May 28, 2015
The world’s largest complete DNA analysis of ovarian cancer, published overnight in Nature, has revealed unprecedented new insight into the genetic twists and turns a deadly form of the disease takes to outsmart chemotherapy, potentially changing treatment approaches for women around the world.
Led by Professor David Bowtell from Melbourne’s Peter MacCallum Cancer Centre, and in collaboration with researchers at Westmead Millennium Institute for Medical Research, Sydney, The University of Queensland’s Institute for Molecular Biosciences (IMB), Brisbane, and international colleagues, the study involved completely sequencing the genomes of 114 samples of high-grade serous ovarian carcinoma (HSC) from 92 patients — collected either at diagnosis, following successful and unsuccessful treatment, or immediately after death — to intricately investigate how the cancer evolves to evade initially effective chemotherapy.
Professor Bowtell says the study revealed at least four key mechanisms by which initially vulnerable ovarian cancers go through genetic changes and become resistant to common chemotherapy.
“In two of the mechanisms, cancer cells find a way of restoring their ability to repair damaged DNA and thereby resist the effects of chemotherapy; in another, cancer cells “hijack” a genetic switch that enables them to pump chemotherapy drugs out of harm’s way.
“A further mechanism sees the molecular structure of the cancer tissue shift and reshape, such that sheets of “scar tissue” appear to block chemotherapy from reaching its target,” said Professor Bowtell.
HSC accounts for 70 per cent of all ovarian cancers, and 60 per cent of ovarian cancer-related deaths, claiming approximately 80,000 women globally each year.
Professor Bowtell says until now there has been little information to guide clinicians when selecting treatment for women whose cancer has returned.
“For decades clinicians around the world have watched HSCs shrink under attack from chemotherapy, before returning aggressively months or years later.
“By completely sequencing the cancers, sampled at different stages of disease, for the first time we can map their evolution under the selective pressure of chemotherapy and begin work on better interventions,” he said.
Professor Anna DeFazio, Head of the Gynaecological Oncology Research Group at the Westmead Millennium Institute and co-senior author on the paper, says the study could be practice-changing.
“Each of our findings suggest a refined approach to drug selection in recurrent ovarian cancer, which could include bypassing drugs that are unlikely to be effective.
“This particular view of such a complex disease has never been seen before, and we believe it will lead to more women receiving treatment better suited to their particular cancer, all over the world,’ said Professor deFazio.
Fellow co-senior author Professor Sean Grimmond from IMB says finding sub-types of disease, but also sub-types of resistant disease, carries huge implications for designing future treatments.

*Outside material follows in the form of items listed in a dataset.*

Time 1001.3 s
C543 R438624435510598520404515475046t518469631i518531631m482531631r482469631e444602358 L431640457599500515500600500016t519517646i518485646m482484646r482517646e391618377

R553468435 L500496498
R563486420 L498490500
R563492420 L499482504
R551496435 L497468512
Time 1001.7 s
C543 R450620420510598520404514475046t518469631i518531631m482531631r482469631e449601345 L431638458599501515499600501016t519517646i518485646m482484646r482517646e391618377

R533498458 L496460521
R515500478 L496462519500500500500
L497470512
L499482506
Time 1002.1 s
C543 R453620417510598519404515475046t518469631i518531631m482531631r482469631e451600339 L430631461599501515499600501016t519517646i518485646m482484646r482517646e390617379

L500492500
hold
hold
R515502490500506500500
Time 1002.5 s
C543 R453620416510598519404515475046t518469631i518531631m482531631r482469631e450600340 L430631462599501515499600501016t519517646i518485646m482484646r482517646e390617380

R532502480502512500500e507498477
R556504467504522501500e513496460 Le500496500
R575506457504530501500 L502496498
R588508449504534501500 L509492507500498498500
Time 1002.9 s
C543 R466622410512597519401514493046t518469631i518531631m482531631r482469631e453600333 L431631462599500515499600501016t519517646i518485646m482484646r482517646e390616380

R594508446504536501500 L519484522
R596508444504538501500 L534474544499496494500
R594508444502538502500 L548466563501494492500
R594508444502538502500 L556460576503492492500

“We really need to continue to write the atlas for this complex disease and get more sophisticated about the amount of drug we give, when we give it, and the types and combinations of treatments in relation to each woman’s cancer,” said Professor Grimmond.
Dr Ann-Marie Patch, from QIMR Berghofer Medical Genomics Group and formerly from IMB, says cutting-edge technology was crucial to this turning-point in the global fight against ovarian cancer.

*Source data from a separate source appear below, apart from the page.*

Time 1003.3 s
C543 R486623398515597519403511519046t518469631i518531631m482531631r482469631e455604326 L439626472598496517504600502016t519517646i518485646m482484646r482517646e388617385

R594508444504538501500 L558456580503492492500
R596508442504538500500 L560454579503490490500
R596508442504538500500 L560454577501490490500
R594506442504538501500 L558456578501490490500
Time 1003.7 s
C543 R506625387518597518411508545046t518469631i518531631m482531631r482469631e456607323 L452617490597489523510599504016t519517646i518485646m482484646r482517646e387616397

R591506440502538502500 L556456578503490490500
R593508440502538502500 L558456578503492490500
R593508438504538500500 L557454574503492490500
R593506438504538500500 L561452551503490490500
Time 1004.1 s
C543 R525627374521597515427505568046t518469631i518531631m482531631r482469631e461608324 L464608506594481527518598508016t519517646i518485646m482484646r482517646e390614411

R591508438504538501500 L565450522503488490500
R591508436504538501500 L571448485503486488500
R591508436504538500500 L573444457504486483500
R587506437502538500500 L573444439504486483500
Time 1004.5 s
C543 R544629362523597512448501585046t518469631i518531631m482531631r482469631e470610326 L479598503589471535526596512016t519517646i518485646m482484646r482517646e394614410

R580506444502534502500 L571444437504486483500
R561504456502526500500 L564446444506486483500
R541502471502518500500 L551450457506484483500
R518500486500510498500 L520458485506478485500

“By using the latest sequencing techniques we have been able to find scars from breaks in the DNA that have helped us better define the genes involved in allowing tumours to grow.
“The research team is incredibly appreciative of the many women who allowed their samples to be collected so that we can find out what happens to the cancer cells after treatment and will allow us to work towards better treatments for women in the future,” said Dr Patch.
The study involved women from the Peter MacCallum Cancer Centre and Westmead Hospital in Australia, Hammersmith Hospital at the Imperial College of London, United Kingdom, and The University of Chicago, United States, and was supported by the National Health and Medical Research Council, Worldwide Cancer Research (UK), Cancer Australia, Ovarian Cancer Action (UK) and Ovarian Cancer Australia.